Чувства Марии Терезии и Франца с годами не то чтобы остыли, но испытали влияние образа жизни венценосных супругов.
К тринадцатилетней годовщине счастливого брака Мария Терезия заказала саркофаг для усыпальницы в церкви ордена капуцинов. На крышке надгробного памятника изобразили императорскую чету, воскресшую в день Страшного суда. Они склонились друг к другу, молодые, пылкие, готовые броситься друг другу в объятья, а ангел держит венок над головами супругов. Кроме того, глубокий вырез на церемониальном платье императрицы показывал ее красивые плечи и грудь, да и поза императора была несколько двусмысленной. Никакого смирения и благочестия, более приличествующих для королевской усыпальницы, сей монумент не выражал. Ничего удивительного в том, что женщина-императрица хотела остаться в веках молодой, красивой и полной жизни, да и мужа она любила по-прежнему. Но вот Франц уже не был верным возлюбленным.
Он соединял в себе все, что могло привлечь женщин: привлекательность, доброту, образованность. Это был настоящий светский человек: хороший охотник, грациозный танцор и образцовый любовник, недаром он провел свои юные годы при французском дворе. Супруга добилась для него короны Священной Римской империи (которую не могла получить как женщина) и надеялась, что он проявит себя как военный или дипломат. Однако в конце концов его участие в государственных делах свелось к функции супруга. Но и это постепенно стало для него малопривлекательным, так как его жена была почти постоянно беременна, а ее образ жизни не предполагал даже частых встреч супругов вне общей спальни в Хофбурге.
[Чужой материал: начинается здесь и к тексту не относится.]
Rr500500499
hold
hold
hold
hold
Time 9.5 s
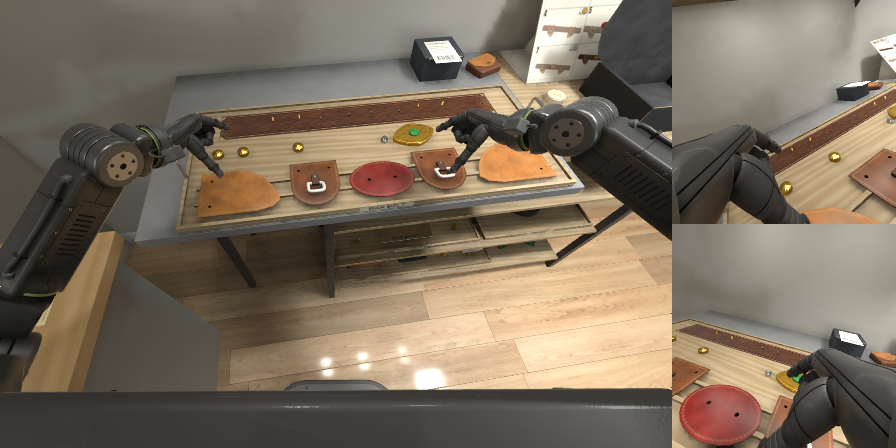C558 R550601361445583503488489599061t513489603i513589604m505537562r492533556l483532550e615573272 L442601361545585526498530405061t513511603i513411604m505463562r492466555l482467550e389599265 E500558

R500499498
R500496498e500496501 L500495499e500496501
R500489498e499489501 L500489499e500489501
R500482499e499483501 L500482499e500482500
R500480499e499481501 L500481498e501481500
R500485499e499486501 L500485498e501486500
Конечно, Франц был совсем не одинок в своем стремлении к жизненным удовольствиям. Это вообще был легкомысленный век, и нравственные устои в Вене, как и других местах, были не такими, как хотелось бы строгим моралистам. Флирт и любовные интрижки занимали мысли не только придворных красавиц, но и зрелые государственные мужи не отказывали себе в разного рода амурных приключениях.
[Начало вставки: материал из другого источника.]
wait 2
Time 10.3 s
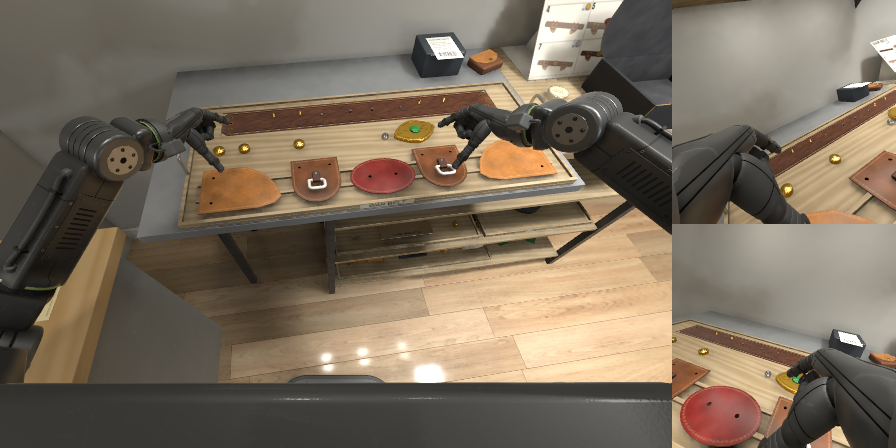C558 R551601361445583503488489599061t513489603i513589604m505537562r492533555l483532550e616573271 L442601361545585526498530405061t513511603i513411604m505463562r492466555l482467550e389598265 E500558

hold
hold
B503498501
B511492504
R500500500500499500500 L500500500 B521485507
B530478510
Мужчины дружили с любовниками своих жен и даже были им благодарны за то, что они взяли на себя часть их обременительных обязанностей. Тем более, что они сами также замещали кого-то в другом месте и просто не успевали бы уделять внимание еще и своим женам. Говорили, что замужние дамы фактически имели двух мужей: одного, чье имя они носили, и другого, который фактически исполнял обязанности мужа. Грубость и безнравственность были везде: и в театре, и в жизни, рождение ребенка даже в самых знатных семьях часто вызывало шквал непристойных комментариев.